Book: WE DID OK, KID
Author: Anthony Hopkins
Published by: Simon & Schuster
Price: Rs 899
While preparing to play Hannibal Lecter, arguably one of Hollywood’s grisliest villains, Anthony Hopkins was sounded out by the director, Jonathan Demme, on how he wished to appear in the first shot in which Clarice Starling (played by Jodie Foster) comes to meet him in his cell. Hopkins’ answer was unsettling: “Standing calmly, waiting for her", he said, adding, “Because I can smell her coming down the corridor.” Such fascinating, behind-the-scenes anecdotes make the cinematic life story of Hopkins — who has played an extraordinary range of historical figures like Hitchcock, Hitler, Nixon, Picasso, Pope Benedict XVI as well towering literary characters such as Macbeth, King Lear, Marc Antony, Dysart and Abel Magwitch — a delight for cineastes.
We Did Ok, Kid unfolds episodically, circling back to certain moments while skipping past others. Hopkins begins his narrative from his formative years at Port Talbot, Wales, where he was labelled by kids on the streets as “Elephant Head”. His stint at the boarding school at Cowbridge, where he was jeered as a “hopeless Welsh boy”, his first brush with acting at YMCA, to cracking the Cardiff scholarship, then joining the Royal Academy of Dramatic Art and eventually the National Theatre figure in this telling. Hopkins attributes his survival mechanism of a terrible childhood to “dumb insolence” wherein he would show no reaction to abuse or criticism. This defence mechanism would later become the emotional reservoir that he would tap into for playing men of menace and authority.

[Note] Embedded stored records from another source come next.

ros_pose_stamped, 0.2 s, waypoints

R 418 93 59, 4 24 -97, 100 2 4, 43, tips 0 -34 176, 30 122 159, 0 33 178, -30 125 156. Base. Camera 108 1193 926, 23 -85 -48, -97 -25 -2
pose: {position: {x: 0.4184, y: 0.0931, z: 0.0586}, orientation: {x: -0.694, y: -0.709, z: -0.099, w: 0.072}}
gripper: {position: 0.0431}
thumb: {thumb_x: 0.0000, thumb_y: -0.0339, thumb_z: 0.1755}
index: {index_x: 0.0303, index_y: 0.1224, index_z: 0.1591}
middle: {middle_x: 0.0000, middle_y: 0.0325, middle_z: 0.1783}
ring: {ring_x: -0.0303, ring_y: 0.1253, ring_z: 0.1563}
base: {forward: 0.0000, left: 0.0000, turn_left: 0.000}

It is in his accounts of theatre that Hopkins appears fully engaged. He discusses the Stanislavski method at length but concedes that his own approach sometimes relied on intuition. He describes the terror of replacing his mentor, Laurence Olivier, in The Dance of Death, recalling the theatrical ambience as a place where the craft was treated with military seriousness. These years shaped his lifelong belief in preparation, discipline, and script — principles that would underpin his success. However, he confesses that he enjoys doing films more and “felt at home” in New York and in Hollywood.
Celebrity memoirs often arrive with the promise of revelations, but Hopkins resists that urge. He is all praises for his “hero”, Richard Burton, his co-actors like Katharine Hepburn, Emma Thompson, Foster, but refuses to share details about his infamous feud with Shirley MacLaine. The memoir does not shy away from the darker consequences of his intense character and his engagement with his craft. Hopkins writes candidly about his alcoholism, how the pressures of his own temperament and isolation exacerbated his dependence on it. He also confronts the personal costs of his career, particularly his two failed marriages, without resorting to easy absolution. Central to the memoir is Hopkins’ complicated relationship with his father, whose emotional coldness left a deep imprint on him.
Hopkins’ detached relationship with success is best summed up in the title that seems like a murmured reassurance of the 88-year-old to a younger, wounded version of himself.